Go ahead and delete KillBox & MWaV.

Please download ATF Cleaner by Atribune.
This program is for XP and Windows 2000 only.

• Double-click ATF-Cleaner.exe to run the program.
  Under Main choose: Select All
  Click the Empty Selected button.

If you use Firefox browser

• Click Firefox at the top and choose: Select All
  Click the Empty Selected button.
  NOTE: If you would like to keep your saved passwords, please click No at the prompt.

If you use Opera browser

• Click Opera at the top and choose: Select All
  Click the Empty Selected button.
  NOTE: If you would like to keep your saved passwords, please click No at the prompt.

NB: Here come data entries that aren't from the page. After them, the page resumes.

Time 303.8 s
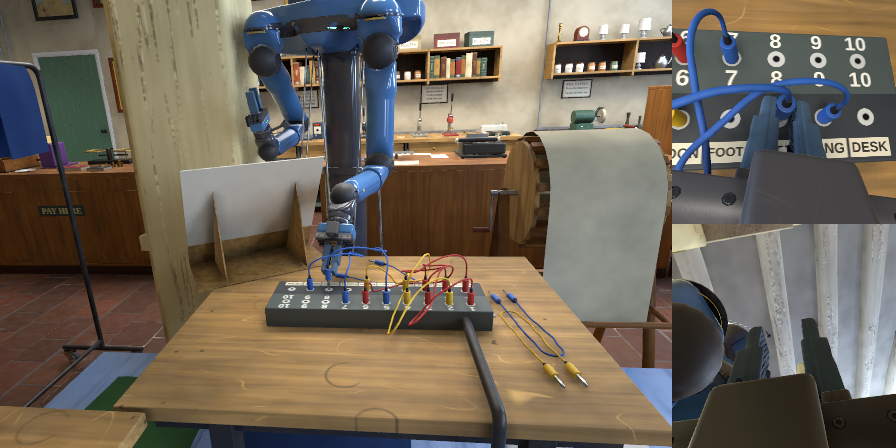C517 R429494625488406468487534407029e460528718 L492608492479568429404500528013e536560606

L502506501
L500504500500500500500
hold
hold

Click Exit on the Main menu to close the program.
For Technical Support, double-click the e-mail address located at the bottom of each menu.

----

Please run the F-Secure Online Scanner

Note: This scanner is for Internet Explorer only!

• Follow the instructions here for installation.
• Accept the License Agreement.
• Once the ActiveX installs, click Full System Scan
• Once the download completes, the scan will begin automatically.
• The scan will take some time to finish, so please be patient.
• When the scan completes, click the Automatic cleaning (recommended) button.
• Click the Show Report button and copy & paste the entire report in your next reply.

[cflannagan]

Followup:

I also deleted two suspicious looking entries in Display Properties -> Desktop Tab -> Customize Desktop.. -> Web tab

The following lines were deleted:

C:\\Program Files\\NetMeeting\\podoci.html

C:\\Program Files\\Internet Explorer\\mebezane.html


podoci.html was previously identified as bad entry in this thread; it's the first time I saw mebezane.. didn't show up in any logs? Both of those lines were checked.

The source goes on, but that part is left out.